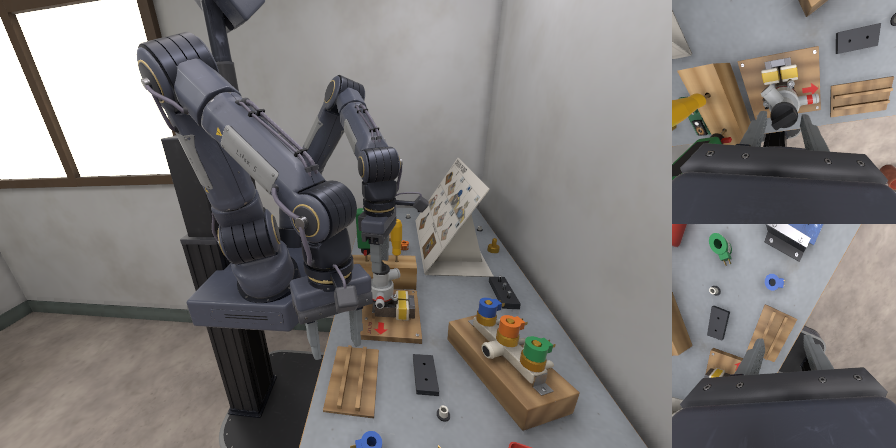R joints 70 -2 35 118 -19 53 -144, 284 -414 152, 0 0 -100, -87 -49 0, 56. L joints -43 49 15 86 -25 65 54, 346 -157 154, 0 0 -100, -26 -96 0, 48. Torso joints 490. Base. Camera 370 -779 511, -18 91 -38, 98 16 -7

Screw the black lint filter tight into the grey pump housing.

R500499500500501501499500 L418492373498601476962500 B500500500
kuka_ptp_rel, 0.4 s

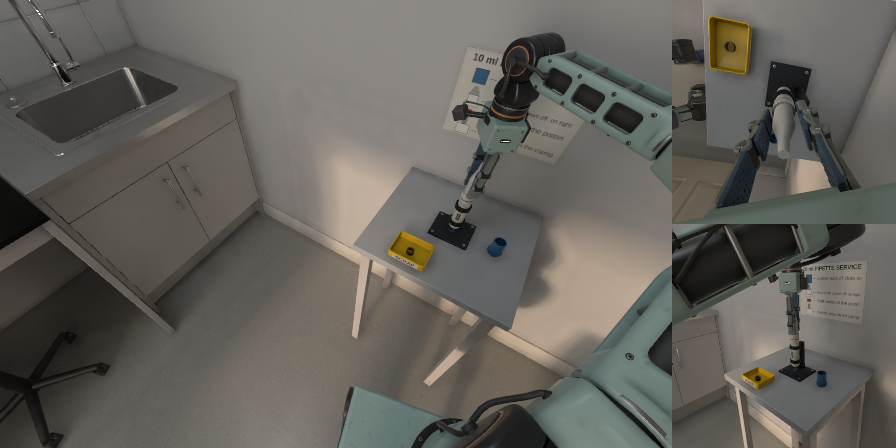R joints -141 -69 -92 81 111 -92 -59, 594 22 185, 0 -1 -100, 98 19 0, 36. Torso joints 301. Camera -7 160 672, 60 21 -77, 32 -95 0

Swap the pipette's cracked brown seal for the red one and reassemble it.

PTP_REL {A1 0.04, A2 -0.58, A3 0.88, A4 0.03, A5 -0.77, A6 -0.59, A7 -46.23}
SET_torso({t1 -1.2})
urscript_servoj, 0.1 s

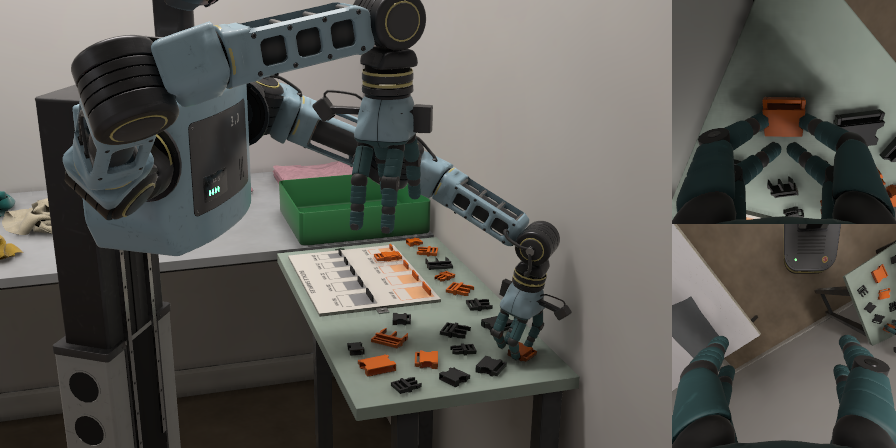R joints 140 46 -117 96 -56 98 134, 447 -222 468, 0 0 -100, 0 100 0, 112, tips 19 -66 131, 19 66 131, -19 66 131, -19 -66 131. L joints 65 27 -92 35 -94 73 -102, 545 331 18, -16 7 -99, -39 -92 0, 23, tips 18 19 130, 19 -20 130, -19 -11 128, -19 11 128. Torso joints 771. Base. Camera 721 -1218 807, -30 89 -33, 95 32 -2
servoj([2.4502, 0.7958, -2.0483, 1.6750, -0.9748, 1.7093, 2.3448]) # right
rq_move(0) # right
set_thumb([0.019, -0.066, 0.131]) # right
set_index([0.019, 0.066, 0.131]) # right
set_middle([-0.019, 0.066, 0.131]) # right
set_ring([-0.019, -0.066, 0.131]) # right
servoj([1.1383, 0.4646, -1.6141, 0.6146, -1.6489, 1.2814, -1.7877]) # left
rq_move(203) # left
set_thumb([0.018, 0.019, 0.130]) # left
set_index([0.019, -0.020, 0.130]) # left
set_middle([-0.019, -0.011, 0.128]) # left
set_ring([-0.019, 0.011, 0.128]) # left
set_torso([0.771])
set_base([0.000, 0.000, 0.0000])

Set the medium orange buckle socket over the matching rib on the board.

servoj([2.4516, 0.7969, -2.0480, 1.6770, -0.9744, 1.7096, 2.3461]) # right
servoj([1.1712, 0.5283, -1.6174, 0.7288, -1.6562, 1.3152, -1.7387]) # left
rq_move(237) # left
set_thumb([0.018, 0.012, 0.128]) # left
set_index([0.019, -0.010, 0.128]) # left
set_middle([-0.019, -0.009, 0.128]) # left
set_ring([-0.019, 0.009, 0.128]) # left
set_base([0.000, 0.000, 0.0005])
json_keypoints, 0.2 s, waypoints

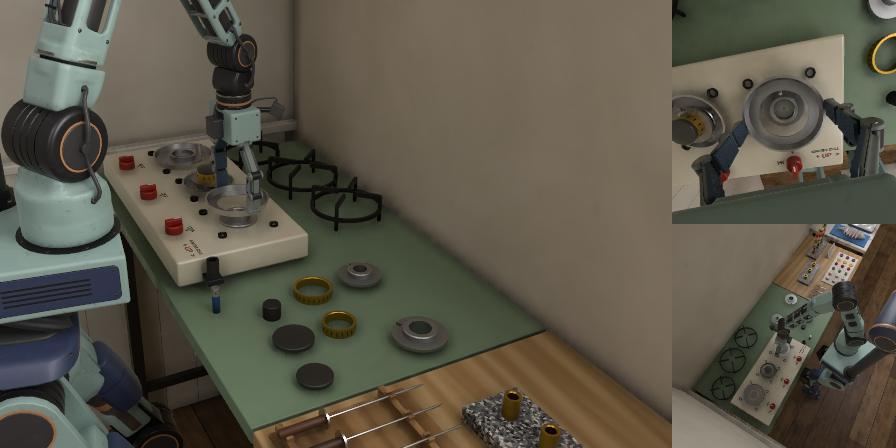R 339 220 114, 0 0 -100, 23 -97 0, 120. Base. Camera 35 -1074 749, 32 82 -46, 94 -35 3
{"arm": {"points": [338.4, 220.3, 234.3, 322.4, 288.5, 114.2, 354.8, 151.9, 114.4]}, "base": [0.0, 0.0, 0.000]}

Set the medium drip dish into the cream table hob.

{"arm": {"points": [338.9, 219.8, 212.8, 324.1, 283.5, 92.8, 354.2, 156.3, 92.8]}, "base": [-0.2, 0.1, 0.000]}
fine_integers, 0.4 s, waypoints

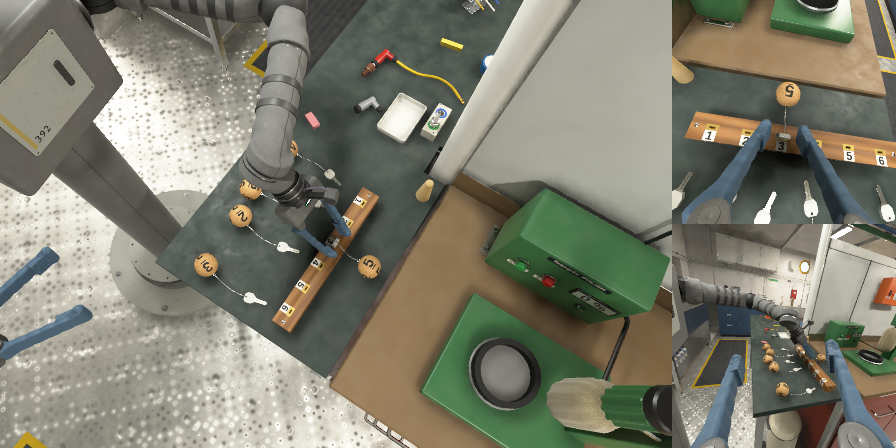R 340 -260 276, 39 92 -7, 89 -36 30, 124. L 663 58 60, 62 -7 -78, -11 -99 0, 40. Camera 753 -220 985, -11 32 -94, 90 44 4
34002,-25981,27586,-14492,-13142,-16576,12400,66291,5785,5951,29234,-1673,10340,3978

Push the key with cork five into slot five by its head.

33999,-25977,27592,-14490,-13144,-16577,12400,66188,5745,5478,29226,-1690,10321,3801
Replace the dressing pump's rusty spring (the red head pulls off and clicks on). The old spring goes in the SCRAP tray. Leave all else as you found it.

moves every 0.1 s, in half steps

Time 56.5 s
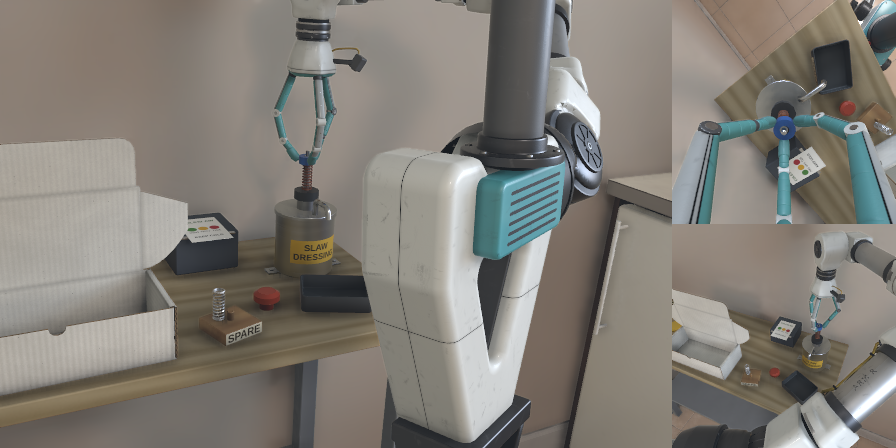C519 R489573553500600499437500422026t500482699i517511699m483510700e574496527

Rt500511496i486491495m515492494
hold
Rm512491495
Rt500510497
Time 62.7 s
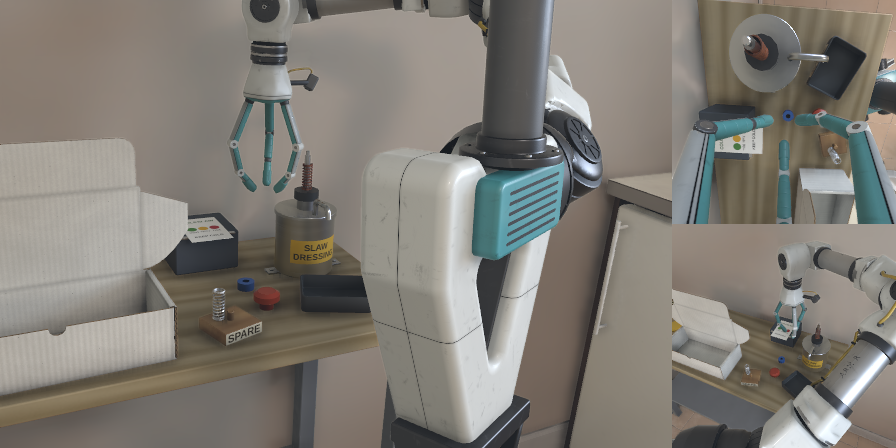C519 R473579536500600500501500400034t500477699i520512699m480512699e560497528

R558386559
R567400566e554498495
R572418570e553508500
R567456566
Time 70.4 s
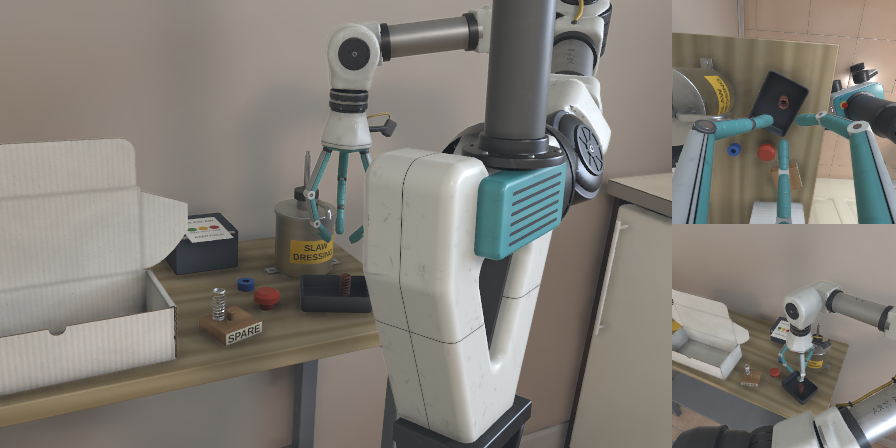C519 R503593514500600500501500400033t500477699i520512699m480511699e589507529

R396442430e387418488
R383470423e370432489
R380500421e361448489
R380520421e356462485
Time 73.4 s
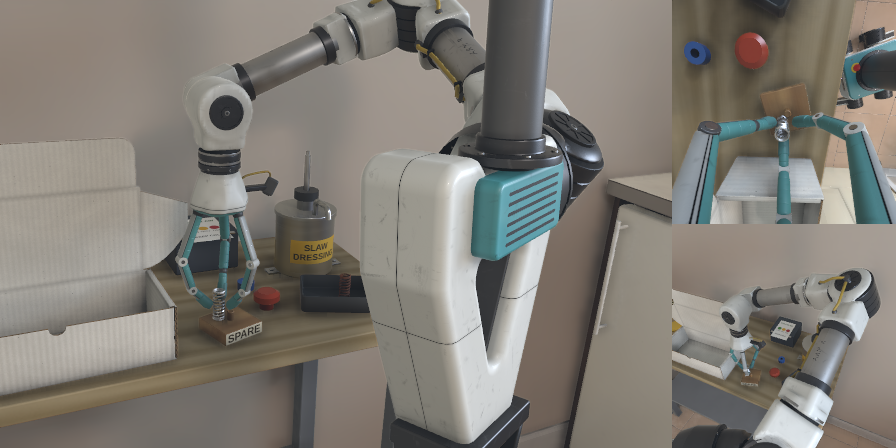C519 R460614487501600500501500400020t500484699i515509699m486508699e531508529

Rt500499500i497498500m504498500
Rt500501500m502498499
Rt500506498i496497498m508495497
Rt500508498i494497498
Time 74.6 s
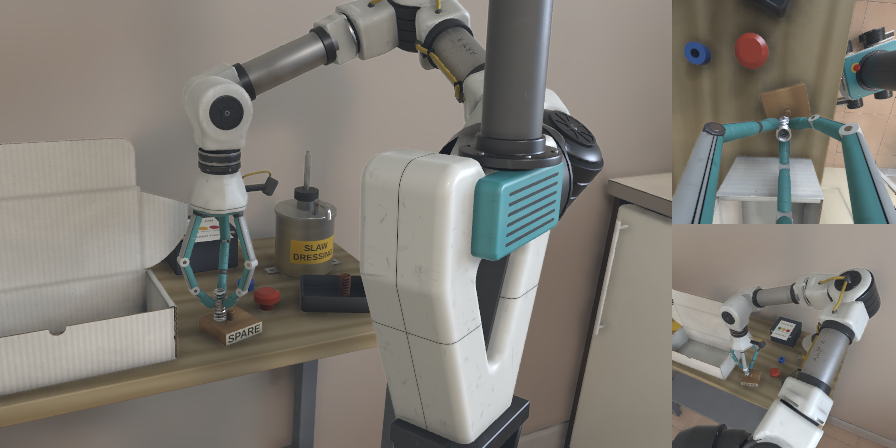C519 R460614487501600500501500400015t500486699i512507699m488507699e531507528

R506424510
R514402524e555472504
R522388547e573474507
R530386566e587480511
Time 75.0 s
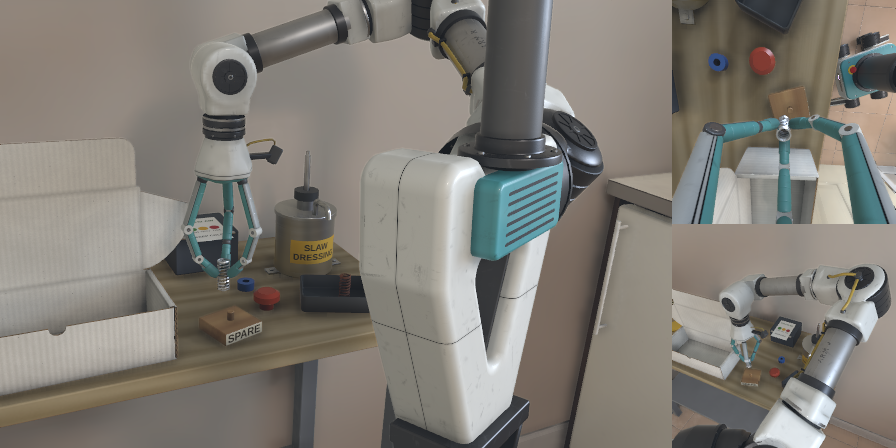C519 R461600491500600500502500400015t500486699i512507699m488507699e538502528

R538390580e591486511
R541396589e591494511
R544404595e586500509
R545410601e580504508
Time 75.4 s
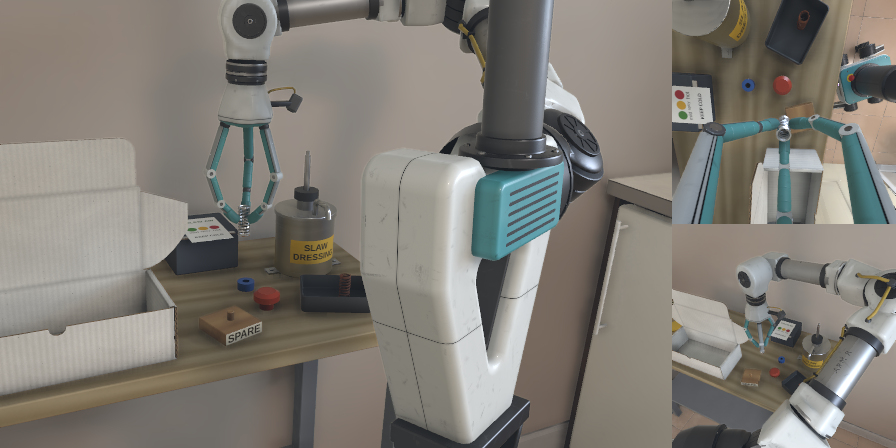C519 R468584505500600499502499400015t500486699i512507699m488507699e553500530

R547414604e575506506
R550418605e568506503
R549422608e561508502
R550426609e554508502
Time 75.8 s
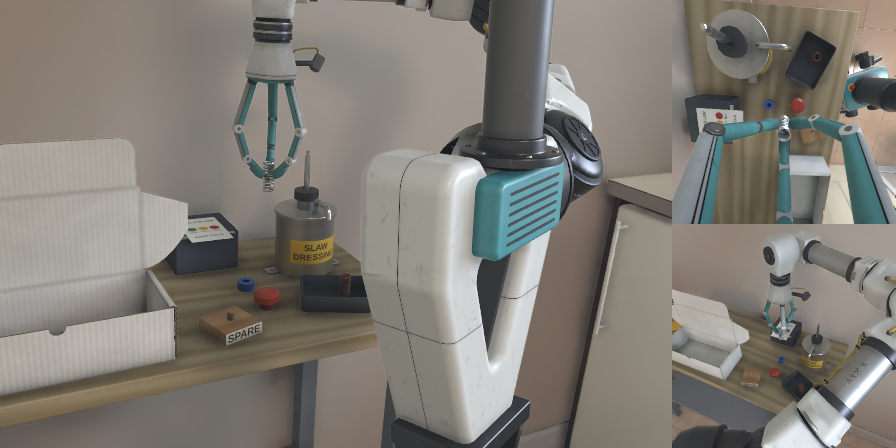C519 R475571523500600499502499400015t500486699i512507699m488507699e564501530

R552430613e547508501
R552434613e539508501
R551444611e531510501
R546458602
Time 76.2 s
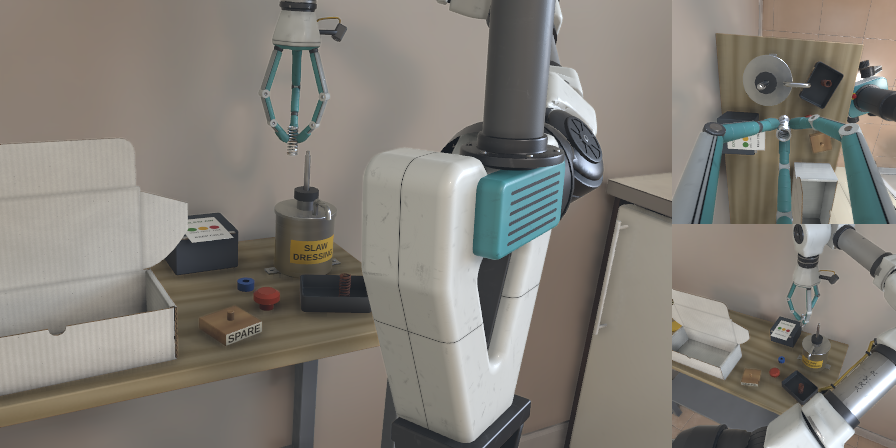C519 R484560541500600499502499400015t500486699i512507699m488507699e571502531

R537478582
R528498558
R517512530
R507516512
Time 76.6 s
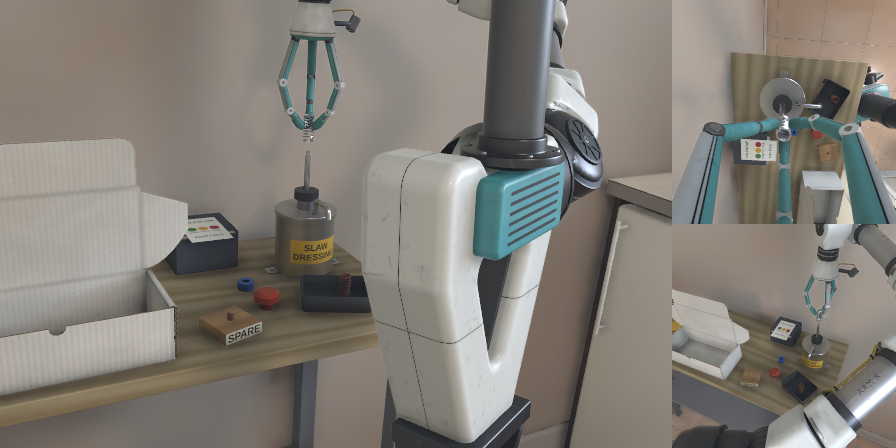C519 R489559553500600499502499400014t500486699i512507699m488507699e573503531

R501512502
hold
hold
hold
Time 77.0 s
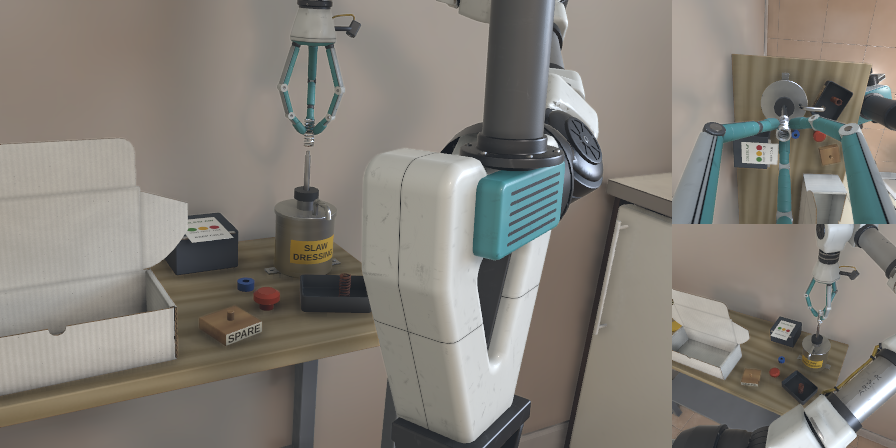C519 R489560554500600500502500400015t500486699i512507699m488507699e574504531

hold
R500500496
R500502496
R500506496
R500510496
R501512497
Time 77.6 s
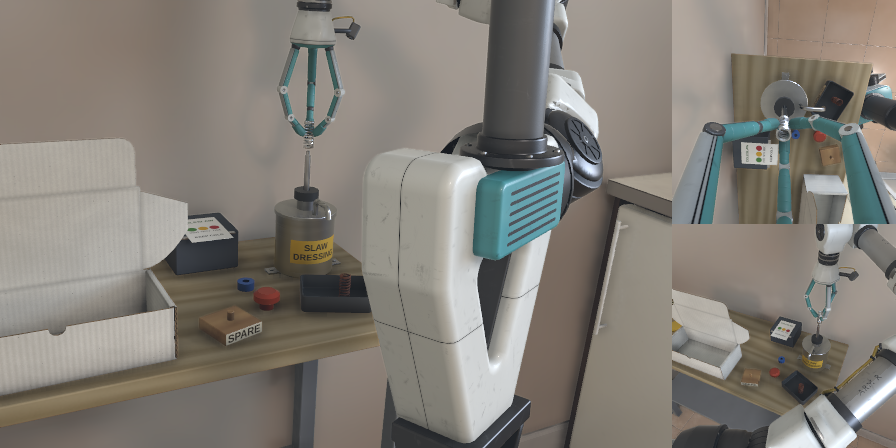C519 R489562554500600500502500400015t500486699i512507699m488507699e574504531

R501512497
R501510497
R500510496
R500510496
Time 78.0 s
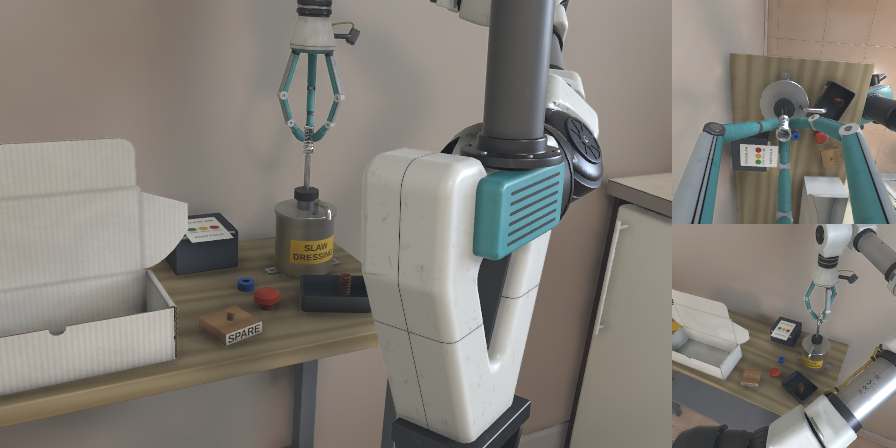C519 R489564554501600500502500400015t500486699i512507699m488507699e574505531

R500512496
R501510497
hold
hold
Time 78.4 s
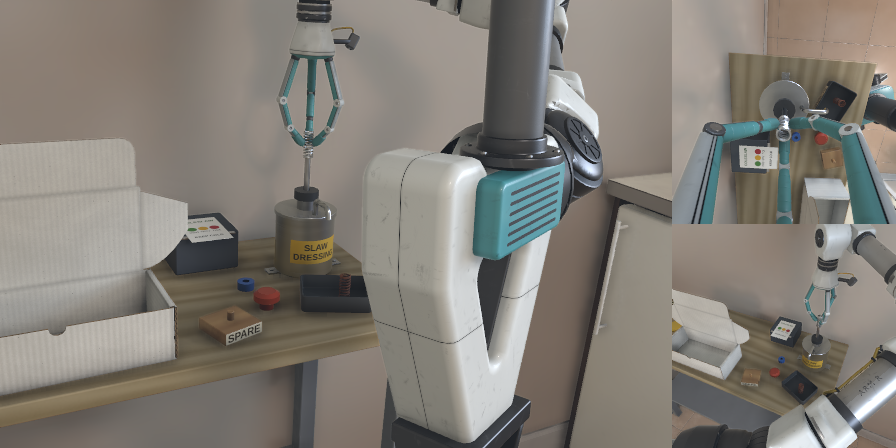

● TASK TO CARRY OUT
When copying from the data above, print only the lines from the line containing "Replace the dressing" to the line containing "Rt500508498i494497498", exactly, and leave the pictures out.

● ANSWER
Replace the dressing pump's rusty spring (the red head pulls off and clicks on). The old spring goes in the SCRAP tray. Leave all else as you found it.

moves every 0.1 s, in half steps

Time 56.5 s
C519 R489573553500600499437500422026t500482699i517511699m483510700e574496527

Rt500511496i486491495m515492494
hold
Rm512491495
Rt500510497
Time 62.7 s
C519 R473579536500600500501500400034t500477699i520512699m480512699e560497528

R558386559
R567400566e554498495
R572418570e553508500
R567456566
Time 70.4 s
C519 R503593514500600500501500400033t500477699i520512699m480511699e589507529

R396442430e387418488
R383470423e370432489
R380500421e361448489
R380520421e356462485
Time 73.4 s
C519 R460614487501600500501500400020t500484699i515509699m486508699e531508529

Rt500499500i497498500m504498500
Rt500501500m502498499
Rt500506498i496497498m508495497
Rt500508498i494497498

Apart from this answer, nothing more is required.